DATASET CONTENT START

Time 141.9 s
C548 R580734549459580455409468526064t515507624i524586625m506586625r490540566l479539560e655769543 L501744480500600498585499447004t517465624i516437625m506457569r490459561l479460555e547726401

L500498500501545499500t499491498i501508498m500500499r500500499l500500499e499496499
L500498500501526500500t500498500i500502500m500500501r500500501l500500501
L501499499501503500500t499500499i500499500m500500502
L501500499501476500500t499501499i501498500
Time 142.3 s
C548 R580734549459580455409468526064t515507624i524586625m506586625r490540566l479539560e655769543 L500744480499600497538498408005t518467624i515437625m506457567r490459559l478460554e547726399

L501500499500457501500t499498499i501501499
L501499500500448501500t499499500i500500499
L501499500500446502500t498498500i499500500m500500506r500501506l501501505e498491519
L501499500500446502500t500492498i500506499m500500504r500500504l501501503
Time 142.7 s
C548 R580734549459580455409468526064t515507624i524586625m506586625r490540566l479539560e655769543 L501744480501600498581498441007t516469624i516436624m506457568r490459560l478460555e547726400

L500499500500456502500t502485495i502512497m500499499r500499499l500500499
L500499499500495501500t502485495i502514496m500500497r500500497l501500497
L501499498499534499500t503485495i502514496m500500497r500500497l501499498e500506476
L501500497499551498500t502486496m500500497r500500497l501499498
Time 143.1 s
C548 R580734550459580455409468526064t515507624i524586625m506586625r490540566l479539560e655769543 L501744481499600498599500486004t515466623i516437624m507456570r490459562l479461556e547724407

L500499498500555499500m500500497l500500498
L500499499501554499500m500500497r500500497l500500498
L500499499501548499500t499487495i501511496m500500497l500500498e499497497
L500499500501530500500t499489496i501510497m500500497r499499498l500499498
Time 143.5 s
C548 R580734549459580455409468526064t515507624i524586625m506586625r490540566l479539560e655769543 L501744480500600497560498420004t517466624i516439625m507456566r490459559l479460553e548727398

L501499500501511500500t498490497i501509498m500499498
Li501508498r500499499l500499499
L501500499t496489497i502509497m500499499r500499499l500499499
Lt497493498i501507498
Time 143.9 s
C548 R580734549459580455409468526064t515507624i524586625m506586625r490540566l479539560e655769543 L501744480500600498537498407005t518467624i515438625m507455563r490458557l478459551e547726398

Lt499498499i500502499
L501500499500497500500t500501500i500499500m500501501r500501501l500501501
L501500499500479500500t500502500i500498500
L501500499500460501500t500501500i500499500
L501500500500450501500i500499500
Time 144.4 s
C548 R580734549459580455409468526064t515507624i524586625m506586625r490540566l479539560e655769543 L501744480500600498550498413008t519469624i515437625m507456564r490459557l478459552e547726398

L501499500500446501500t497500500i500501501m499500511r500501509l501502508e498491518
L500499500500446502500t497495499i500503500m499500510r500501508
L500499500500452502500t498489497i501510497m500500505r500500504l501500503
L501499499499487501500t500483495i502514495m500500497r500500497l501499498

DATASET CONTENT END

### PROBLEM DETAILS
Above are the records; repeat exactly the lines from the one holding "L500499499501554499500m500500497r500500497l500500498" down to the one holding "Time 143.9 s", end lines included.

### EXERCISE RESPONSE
L500499499501554499500m500500497r500500497l500500498
L500499499501548499500t499487495i501511496m500500497l500500498e499497497
L500499500501530500500t499489496i501510497m500500497r499499498l500499498
Time 143.5 s
C548 R580734549459580455409468526064t515507624i524586625m506586625r490540566l479539560e655769543 L501744480500600497560498420004t517466624i516439625m507456566r490459559l479460553e548727398

L501499500501511500500t498490497i501509498m500499498
Li501508498r500499499l500499499
L501500499t496489497i502509497m500499499r500499499l500499499
Lt497493498i501507498
Time 143.9 s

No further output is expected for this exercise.